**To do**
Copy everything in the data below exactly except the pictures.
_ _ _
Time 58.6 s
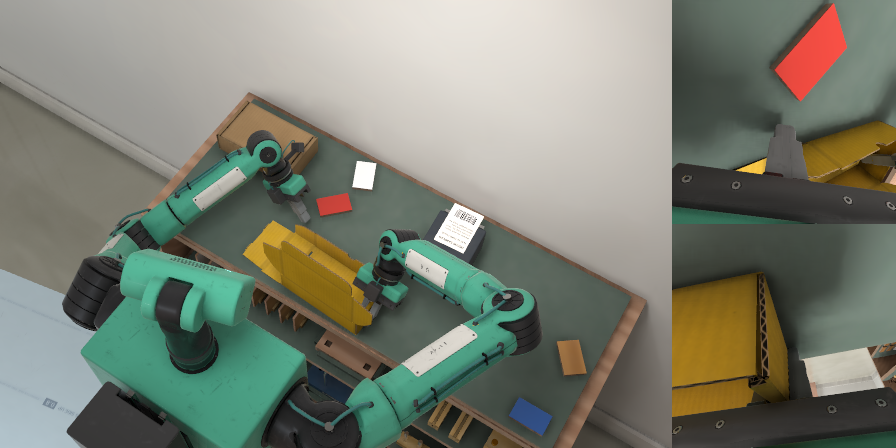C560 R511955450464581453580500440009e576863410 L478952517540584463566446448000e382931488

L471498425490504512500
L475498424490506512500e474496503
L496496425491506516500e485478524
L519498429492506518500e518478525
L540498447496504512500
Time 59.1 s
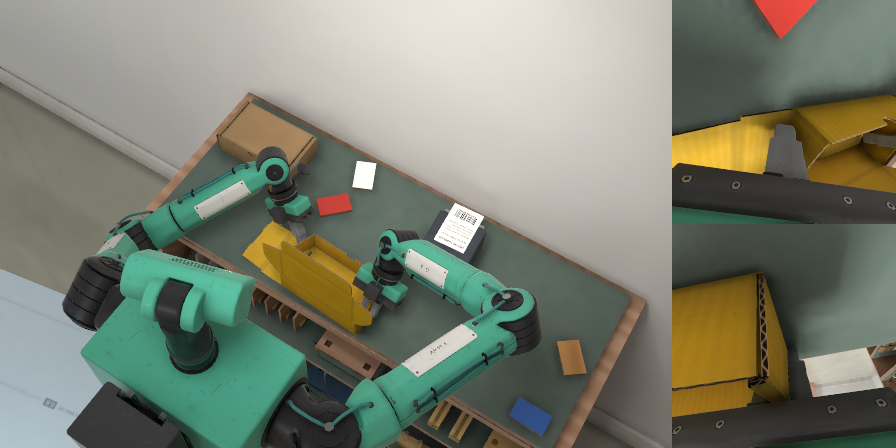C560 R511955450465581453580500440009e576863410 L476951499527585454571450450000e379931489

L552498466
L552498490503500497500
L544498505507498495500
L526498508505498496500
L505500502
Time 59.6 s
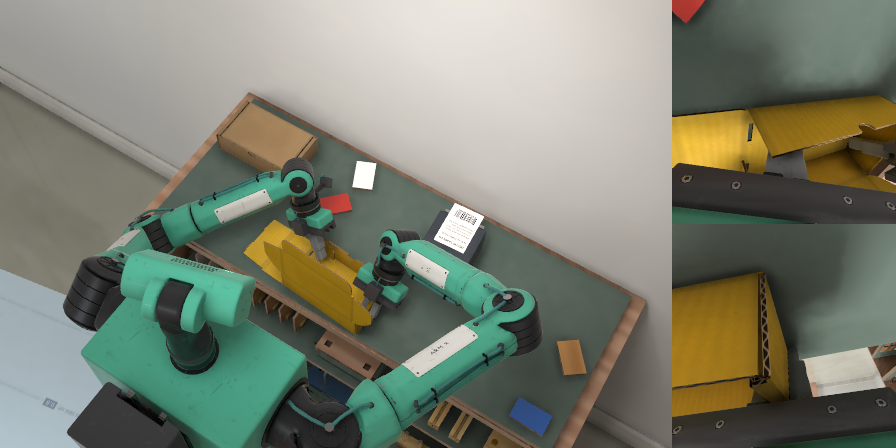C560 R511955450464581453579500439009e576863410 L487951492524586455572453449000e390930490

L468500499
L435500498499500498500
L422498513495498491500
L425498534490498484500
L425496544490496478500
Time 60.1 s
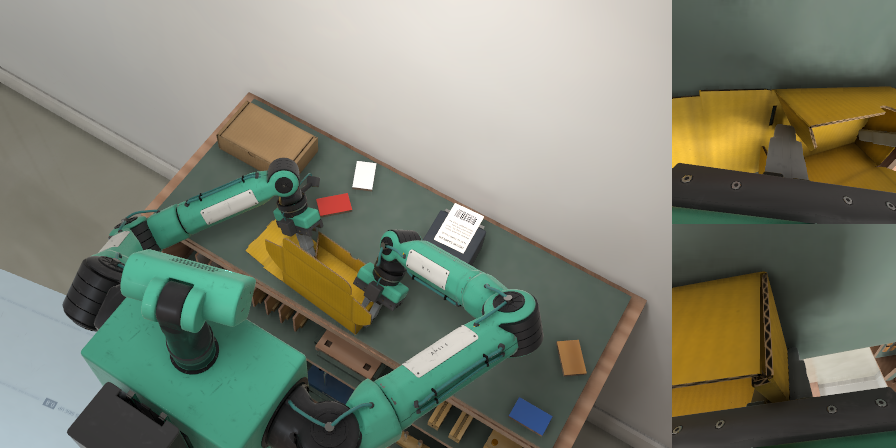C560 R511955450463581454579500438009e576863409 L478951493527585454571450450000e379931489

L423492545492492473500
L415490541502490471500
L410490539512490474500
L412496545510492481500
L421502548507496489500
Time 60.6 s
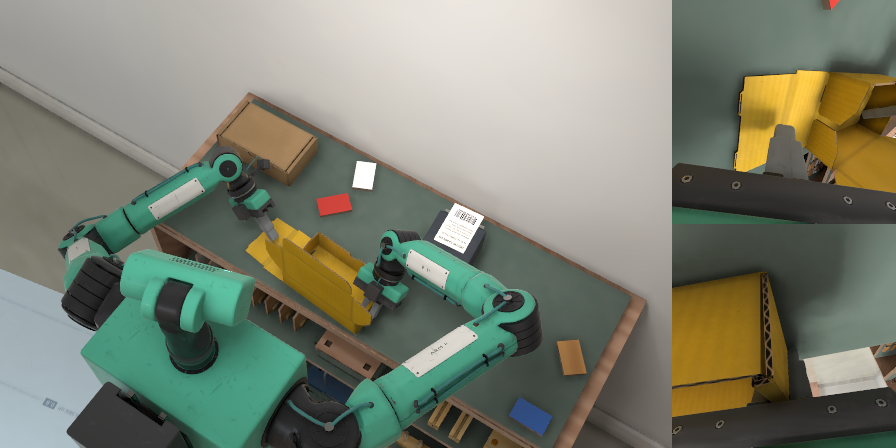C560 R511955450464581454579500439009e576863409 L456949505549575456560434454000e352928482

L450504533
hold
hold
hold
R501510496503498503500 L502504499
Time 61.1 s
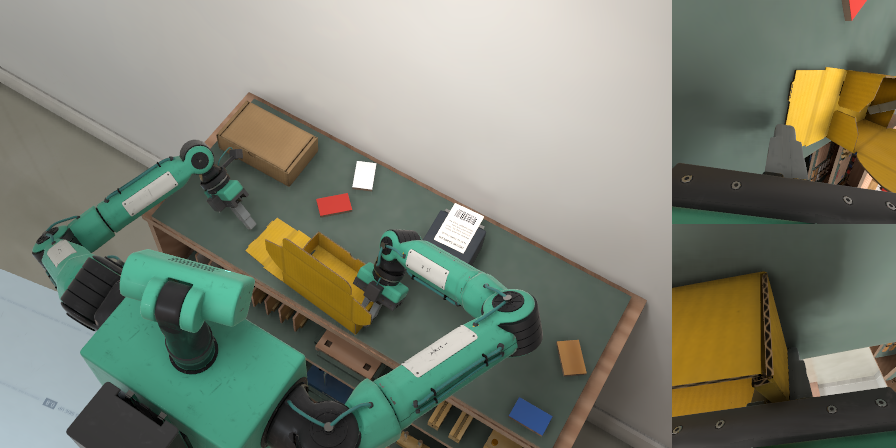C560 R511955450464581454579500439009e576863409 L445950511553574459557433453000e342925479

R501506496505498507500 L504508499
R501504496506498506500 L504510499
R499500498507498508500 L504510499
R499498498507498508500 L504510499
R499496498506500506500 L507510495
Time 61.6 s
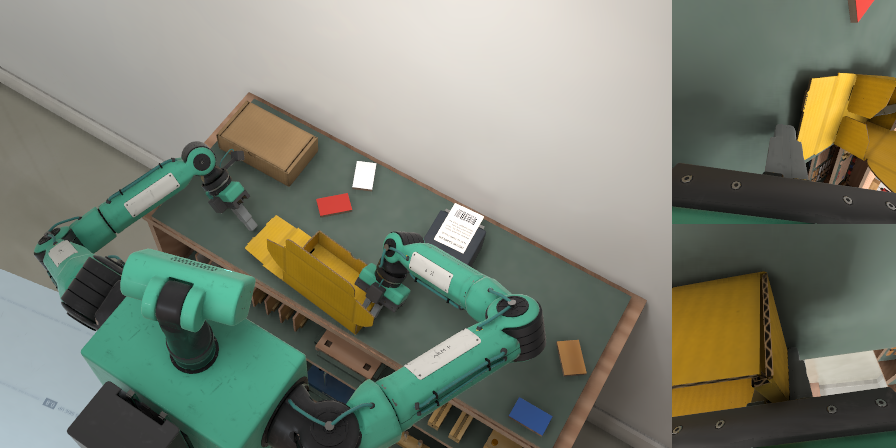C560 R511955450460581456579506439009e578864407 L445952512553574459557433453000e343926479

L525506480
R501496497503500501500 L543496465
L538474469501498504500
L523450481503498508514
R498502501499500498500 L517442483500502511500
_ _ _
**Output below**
Time 58.6 s
C560 R511955450464581453580500440009e576863410 L478952517540584463566446448000e382931488

L471498425490504512500
L475498424490506512500e474496503
L496496425491506516500e485478524
L519498429492506518500e518478525
L540498447496504512500
Time 59.1 s
C560 R511955450465581453580500440009e576863410 L476951499527585454571450450000e379931489

L552498466
L552498490503500497500
L544498505507498495500
L526498508505498496500
L505500502
Time 59.6 s
C560 R511955450464581453579500439009e576863410 L487951492524586455572453449000e390930490

L468500499
L435500498499500498500
L422498513495498491500
L425498534490498484500
L425496544490496478500
Time 60.1 s
C560 R511955450463581454579500438009e576863409 L478951493527585454571450450000e379931489

L423492545492492473500
L415490541502490471500
L410490539512490474500
L412496545510492481500
L421502548507496489500
Time 60.6 s
C560 R511955450464581454579500439009e576863409 L456949505549575456560434454000e352928482

L450504533
hold
hold
hold
R501510496503498503500 L502504499
Time 61.1 s
C560 R511955450464581454579500439009e576863409 L445950511553574459557433453000e342925479

R501506496505498507500 L504508499
R501504496506498506500 L504510499
R499500498507498508500 L504510499
R499498498507498508500 L504510499
R499496498506500506500 L507510495
Time 61.6 s
C560 R511955450460581456579506439009e578864407 L445952512553574459557433453000e343926479

L525506480
R501496497503500501500 L543496465
L538474469501498504500
L523450481503498508514
R498502501499500498500 L517442483500502511500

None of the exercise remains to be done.